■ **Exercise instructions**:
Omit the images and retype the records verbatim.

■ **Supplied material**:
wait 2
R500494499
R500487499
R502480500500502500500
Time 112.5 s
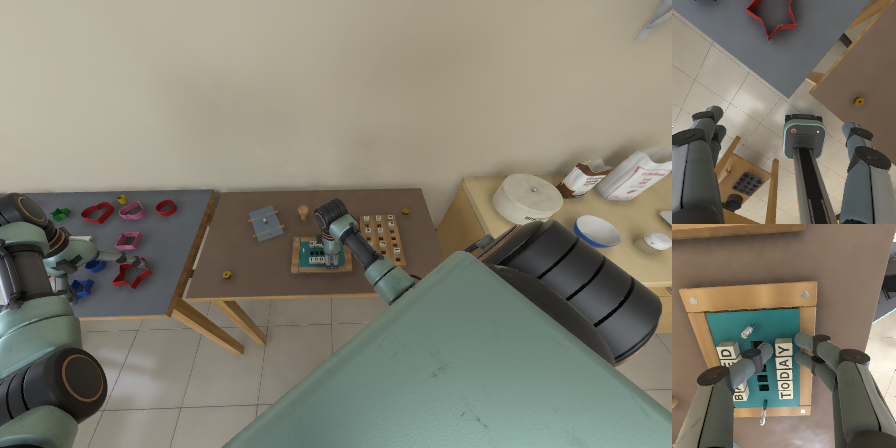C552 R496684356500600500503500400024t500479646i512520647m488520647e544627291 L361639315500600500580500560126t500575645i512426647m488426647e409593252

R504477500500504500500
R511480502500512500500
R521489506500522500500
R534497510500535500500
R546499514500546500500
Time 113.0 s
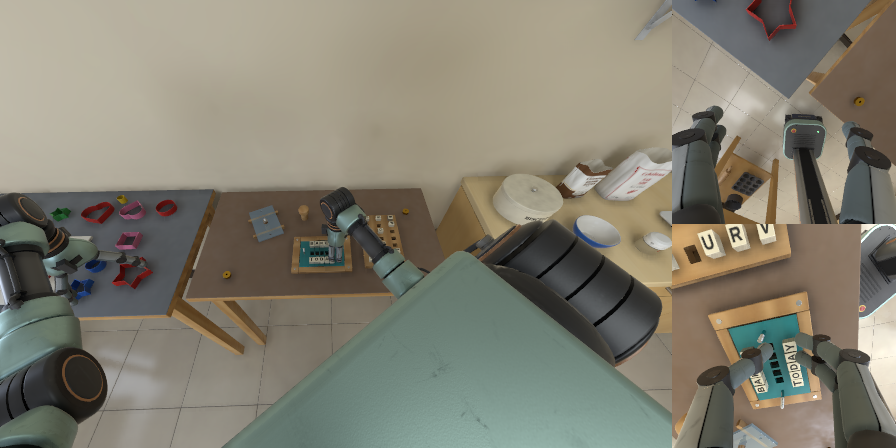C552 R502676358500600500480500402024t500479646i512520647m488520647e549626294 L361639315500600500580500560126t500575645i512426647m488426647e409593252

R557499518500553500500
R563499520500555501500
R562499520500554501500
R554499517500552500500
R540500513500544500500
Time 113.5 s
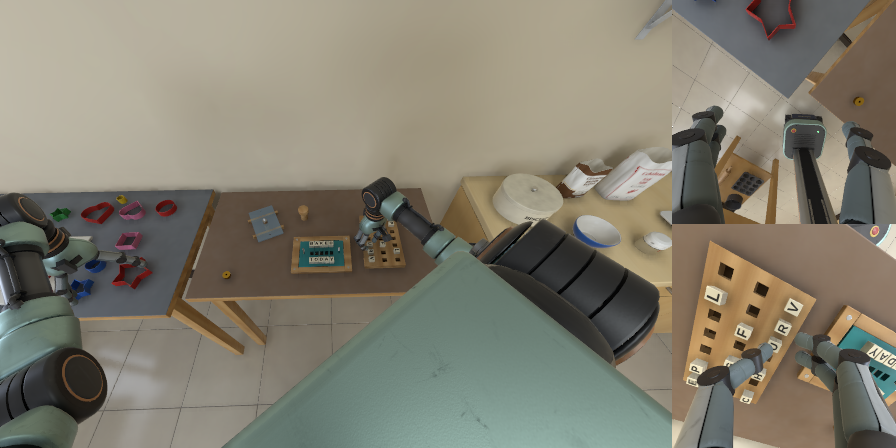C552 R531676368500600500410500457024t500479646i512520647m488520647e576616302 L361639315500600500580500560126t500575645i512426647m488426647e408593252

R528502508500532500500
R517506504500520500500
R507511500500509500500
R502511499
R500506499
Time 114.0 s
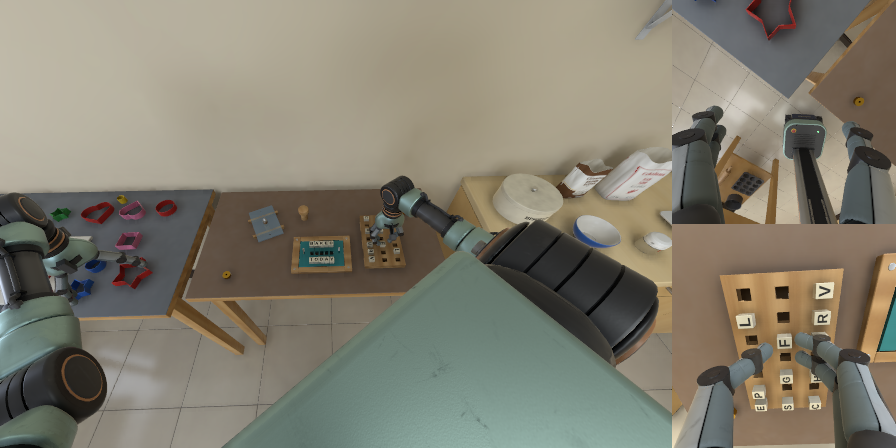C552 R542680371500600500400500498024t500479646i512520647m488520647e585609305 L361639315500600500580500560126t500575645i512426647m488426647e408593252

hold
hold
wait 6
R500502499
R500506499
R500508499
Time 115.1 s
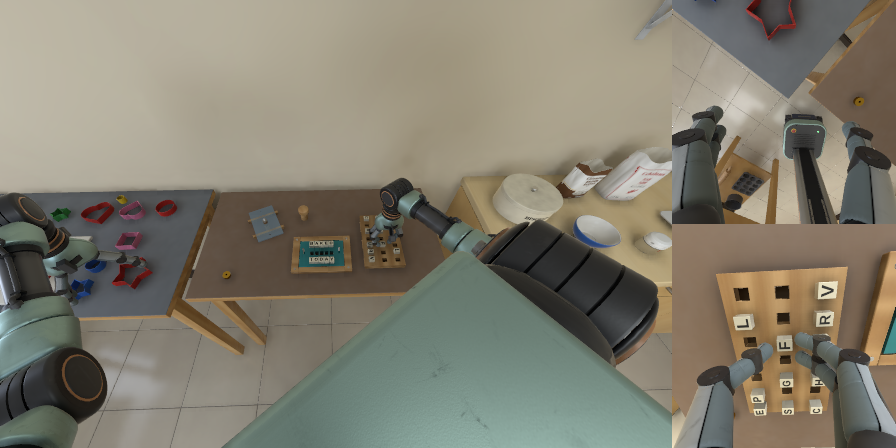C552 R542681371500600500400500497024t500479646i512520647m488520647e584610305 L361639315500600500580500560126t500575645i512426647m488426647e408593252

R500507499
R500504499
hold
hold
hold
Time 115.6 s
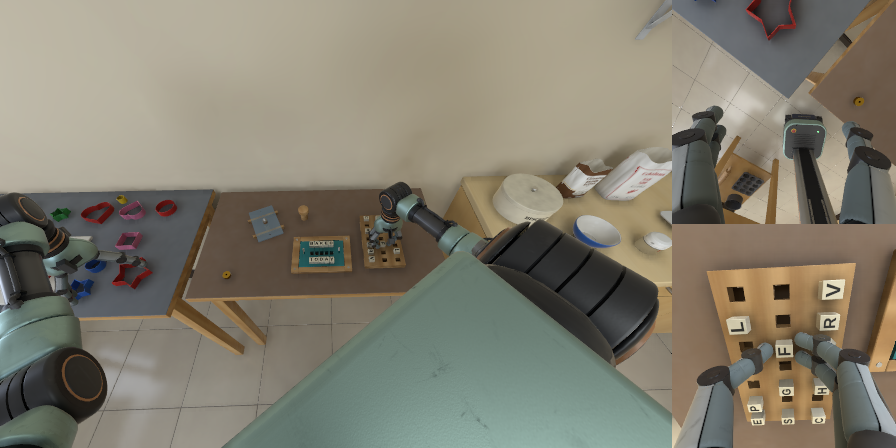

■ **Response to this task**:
wait 2
R500494499
R500487499
R502480500500502500500
Time 112.5 s
C552 R496684356500600500503500400024t500479646i512520647m488520647e544627291 L361639315500600500580500560126t500575645i512426647m488426647e409593252

R504477500500504500500
R511480502500512500500
R521489506500522500500
R534497510500535500500
R546499514500546500500
Time 113.0 s
C552 R502676358500600500480500402024t500479646i512520647m488520647e549626294 L361639315500600500580500560126t500575645i512426647m488426647e409593252

R557499518500553500500
R563499520500555501500
R562499520500554501500
R554499517500552500500
R540500513500544500500
Time 113.5 s
C552 R531676368500600500410500457024t500479646i512520647m488520647e576616302 L361639315500600500580500560126t500575645i512426647m488426647e408593252

R528502508500532500500
R517506504500520500500
R507511500500509500500
R502511499
R500506499
Time 114.0 s
C552 R542680371500600500400500498024t500479646i512520647m488520647e585609305 L361639315500600500580500560126t500575645i512426647m488426647e408593252

hold
hold
wait 6
R500502499
R500506499
R500508499
Time 115.1 s
C552 R542681371500600500400500497024t500479646i512520647m488520647e584610305 L361639315500600500580500560126t500575645i512426647m488426647e408593252

R500507499
R500504499
hold
hold
hold
Time 115.6 s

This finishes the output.